General Introduction
Hallo2 is an open source project jointly developed by Fudan University and Baidu to generate high-resolution portrait animations through audio-driven generation. The project utilizes advanced Generative Adversarial Networks (GAN) and time alignment techniques to achieve 4K resolution and up to 1 hour of video generation.Hallo2 also supports text prompts to enhance the diversity and controllability of generated content.
Hallo3 was released and achieved significant lip synchronization by introducing a cross-attention mechanism for audio conditioning that effectively captures the complex relationship between audio signals and facial expressions.

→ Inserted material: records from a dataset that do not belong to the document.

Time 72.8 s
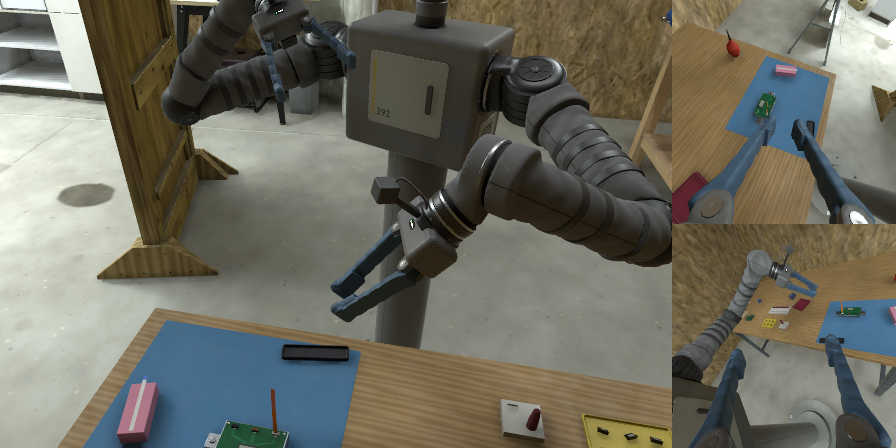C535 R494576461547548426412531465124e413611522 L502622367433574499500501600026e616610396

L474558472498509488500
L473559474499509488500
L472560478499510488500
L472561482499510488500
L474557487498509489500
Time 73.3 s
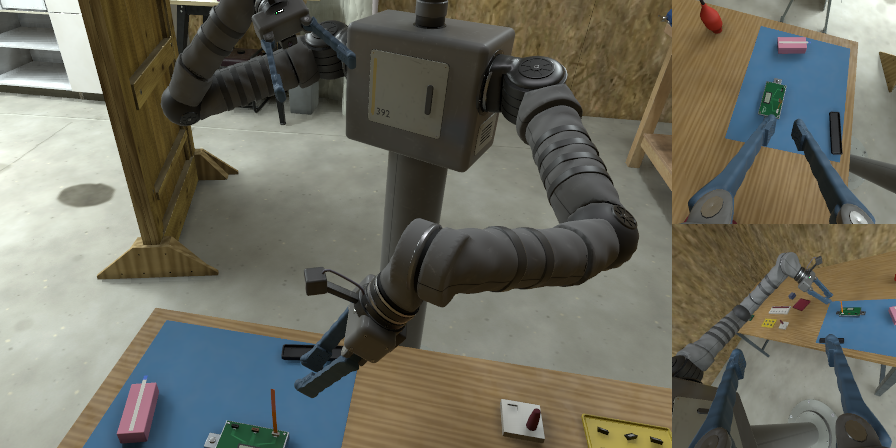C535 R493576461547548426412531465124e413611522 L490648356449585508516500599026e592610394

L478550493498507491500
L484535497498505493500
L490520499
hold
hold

Note that:Hallo3 has the following simple requirements on the input data for inference:
Reference Image: The reference image must have an aspect ratio of 1:1 or 3:2. Driver Audio: The driver audio must be in WAV format. Audio language: the audio must be in English, as the model's training dataset contains only this language. Audio clarity: ensure that vocals are clear in the audio; background music is acceptable.
Function List
- Audio Driven Animation Generation: Generate corresponding portrait animations from input audio files.

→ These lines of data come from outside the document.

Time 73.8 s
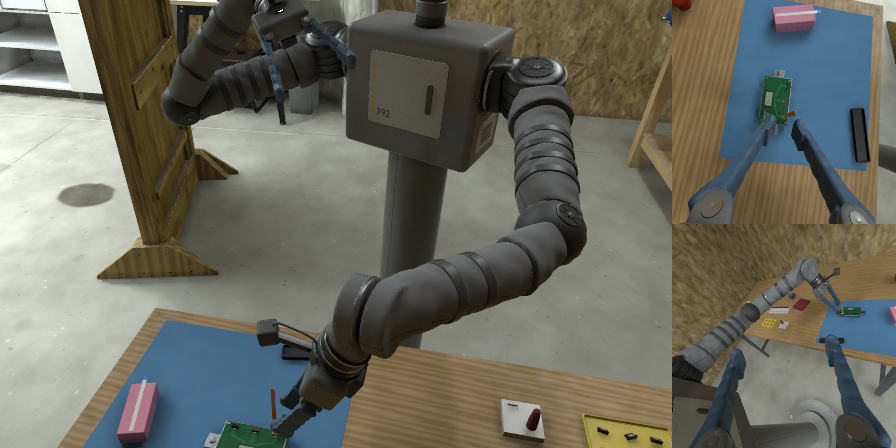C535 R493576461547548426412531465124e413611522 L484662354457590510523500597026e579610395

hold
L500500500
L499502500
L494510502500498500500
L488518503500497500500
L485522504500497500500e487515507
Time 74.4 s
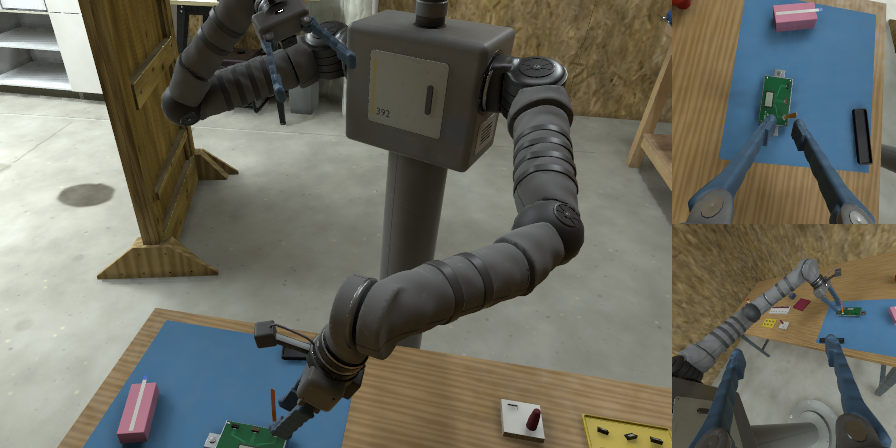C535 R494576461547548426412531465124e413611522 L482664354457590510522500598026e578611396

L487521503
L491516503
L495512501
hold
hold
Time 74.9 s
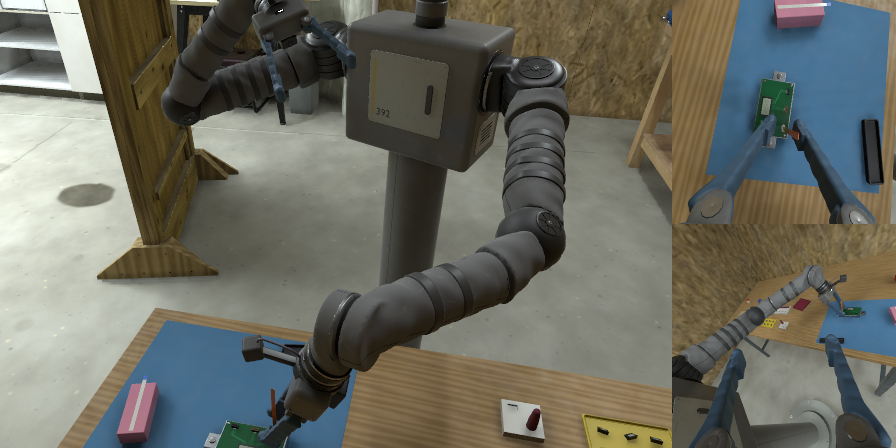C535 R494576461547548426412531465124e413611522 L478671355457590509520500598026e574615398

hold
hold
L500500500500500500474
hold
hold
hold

- High Resolution Support: Support for generating videos with 4K resolution to ensure clear picture quality.
- Long video generation: Can generate video content up to 1 hour long.
- Text Alert Enhancement: Control generated portrait expressions and actions with semantic text labels.

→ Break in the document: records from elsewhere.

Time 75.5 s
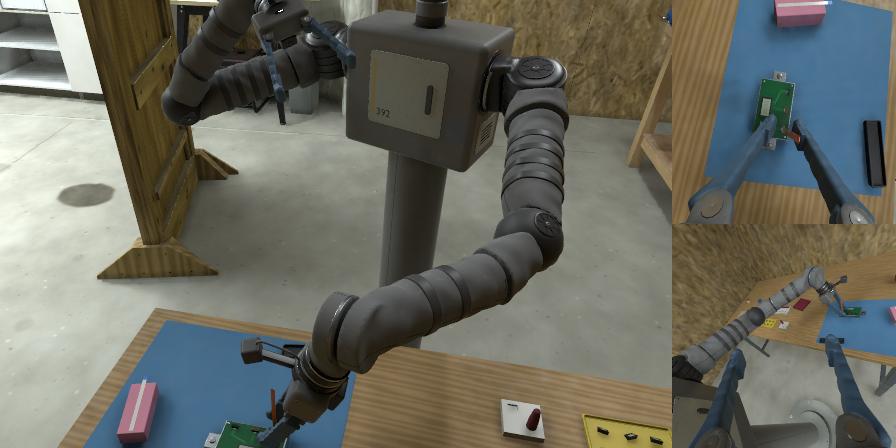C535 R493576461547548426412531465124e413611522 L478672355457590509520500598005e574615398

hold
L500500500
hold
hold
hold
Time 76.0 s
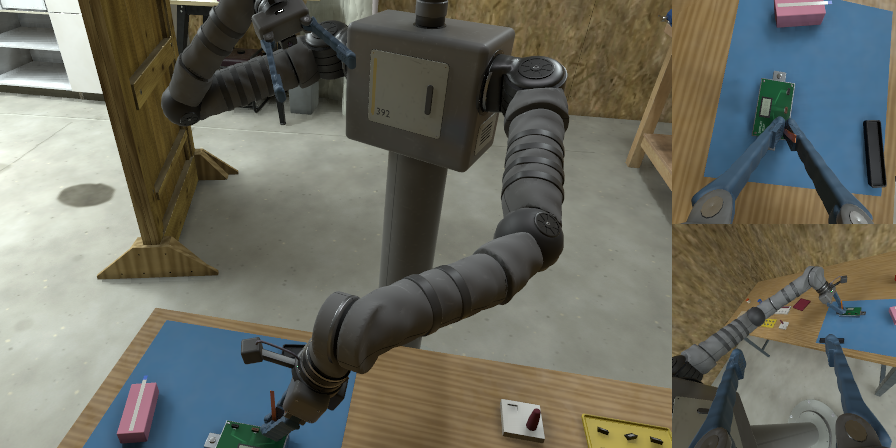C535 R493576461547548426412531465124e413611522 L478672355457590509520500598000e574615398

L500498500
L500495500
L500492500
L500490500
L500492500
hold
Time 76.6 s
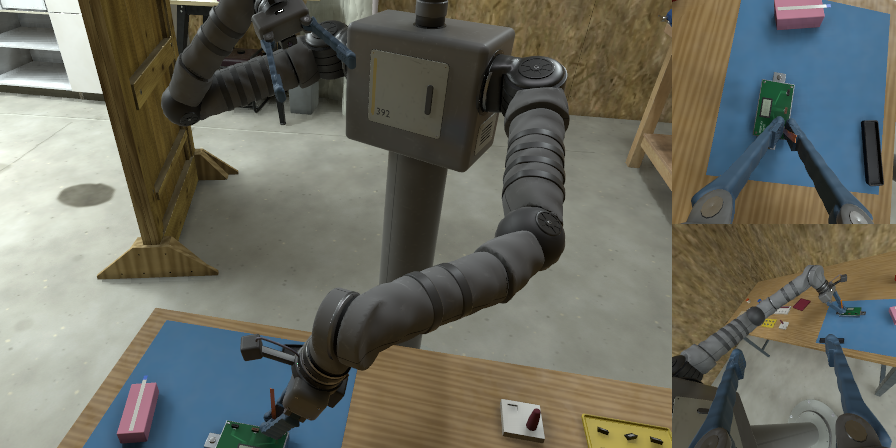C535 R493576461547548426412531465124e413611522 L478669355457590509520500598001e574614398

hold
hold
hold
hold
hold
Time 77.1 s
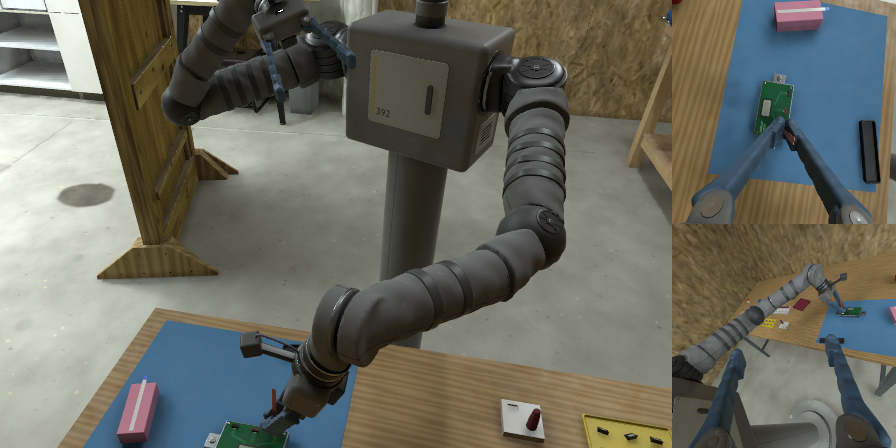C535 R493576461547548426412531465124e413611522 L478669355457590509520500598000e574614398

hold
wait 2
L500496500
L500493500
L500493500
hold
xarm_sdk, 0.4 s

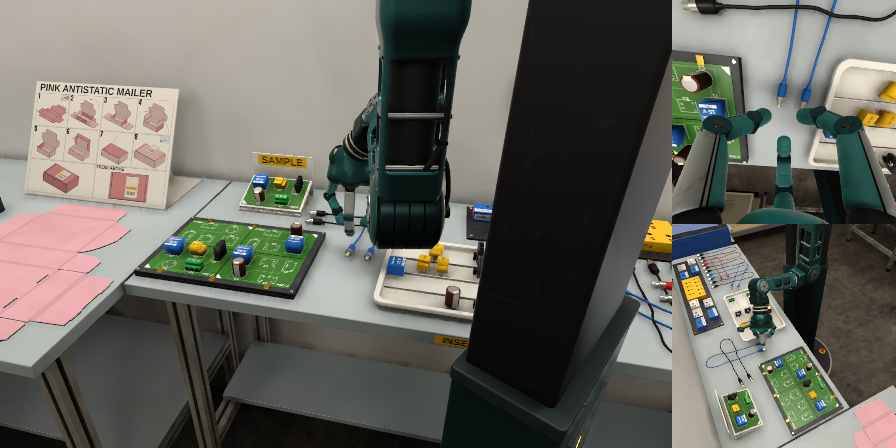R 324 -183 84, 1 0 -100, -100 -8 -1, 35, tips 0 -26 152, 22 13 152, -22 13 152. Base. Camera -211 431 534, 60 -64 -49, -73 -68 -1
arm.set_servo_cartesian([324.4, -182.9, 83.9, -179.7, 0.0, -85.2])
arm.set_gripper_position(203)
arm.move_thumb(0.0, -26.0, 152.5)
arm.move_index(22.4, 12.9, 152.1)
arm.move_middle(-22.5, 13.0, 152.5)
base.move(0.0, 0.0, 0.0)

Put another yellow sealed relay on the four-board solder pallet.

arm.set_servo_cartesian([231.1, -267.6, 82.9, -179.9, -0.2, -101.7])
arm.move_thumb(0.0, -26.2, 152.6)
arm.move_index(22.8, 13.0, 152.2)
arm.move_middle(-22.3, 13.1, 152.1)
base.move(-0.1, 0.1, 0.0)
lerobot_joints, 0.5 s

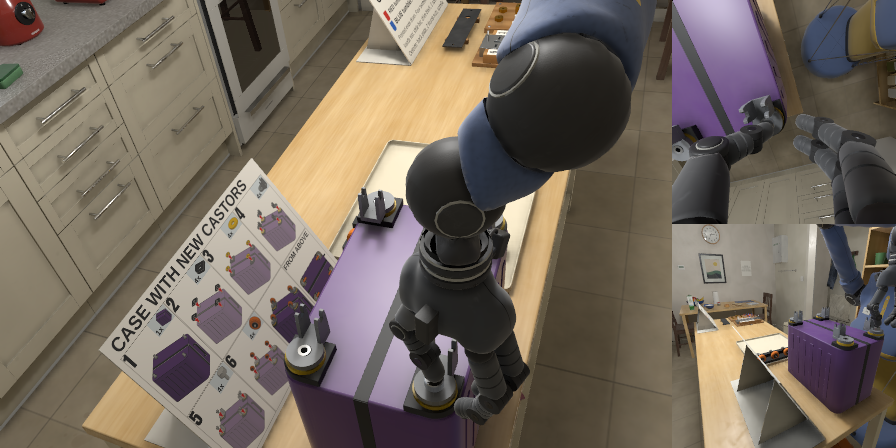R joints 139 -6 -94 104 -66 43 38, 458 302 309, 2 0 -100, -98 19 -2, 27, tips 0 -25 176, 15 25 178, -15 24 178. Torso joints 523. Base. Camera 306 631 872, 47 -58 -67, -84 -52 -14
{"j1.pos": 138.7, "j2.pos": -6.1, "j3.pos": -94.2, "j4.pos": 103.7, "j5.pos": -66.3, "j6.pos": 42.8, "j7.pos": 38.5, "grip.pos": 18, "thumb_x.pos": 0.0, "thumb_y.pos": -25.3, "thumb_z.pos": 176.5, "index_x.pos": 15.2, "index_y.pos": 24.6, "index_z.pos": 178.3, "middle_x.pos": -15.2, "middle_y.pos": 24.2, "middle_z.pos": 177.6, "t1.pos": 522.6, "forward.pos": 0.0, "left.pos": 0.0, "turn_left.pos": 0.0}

- open source: Full source code and pre-trained models are provided to facilitate secondary development.
- Multi-platform support: Supports running on multiple platforms such as Windows, Linux, etc.
Using Help
Installation process
- system requirements::
- Operating system: Ubuntu 20.04/22.04
- GPU: Graphics card supporting CUDA 11.8 (e.g. A100)
- Creating a Virtual Environment::
conda create -n hallo python=3.10 conda activate hallo
- Installation of dependencies::
pip install torch==2.2.2 torchvision==0.17.2 torchaudio==2.2.2 --index-url https://download.pytorch.org/whl/cu118 pip install -r requirements.txt sudo apt-get install ffmpeg
- Download pre-trained model::
git lfs install git clone https://huggingface.co/fudan-generative-ai/hallo2 pretrained_models
Usage Process
- Preparing to enter data::
- Download and prepare the required pre-trained model.
- Prepare the source image and driver audio files.
- Running inference scripts::
python scripts/inference.py --source_image path/to/image --driving_audio path/to/audio
- View Generated Results::
- The generated video file will be saved in the specified output directory and can be viewed using any video player.
Detailed steps
- Download Code::
git clone https://github.com/fudan-generative-vision/hallo2 cd hallo2
- Create and activate a virtual environment::
conda create -n hallo python=3.10 conda activate hallo
- Install the necessary Python packages::
pip install torch==2.2.2 torchvision==0.17.2 torchaudio==2.2.2 --index-url https://download.pytorch.org/whl/cu118 pip install -r requirements.txt
- Install ffmpeg::
sudo apt-get install ffmpeg
- Download pre-trained model::
git lfs install git clone https://huggingface.co/fudan-generative-ai/hallo2 pretrained_models
- Running inference scripts::
python scripts/inference.py --source_image path/to/image --driving_audio path/to/audio
- View Generated Results::
- The generated video file will be saved in the specified output directory and can be viewed using any video player.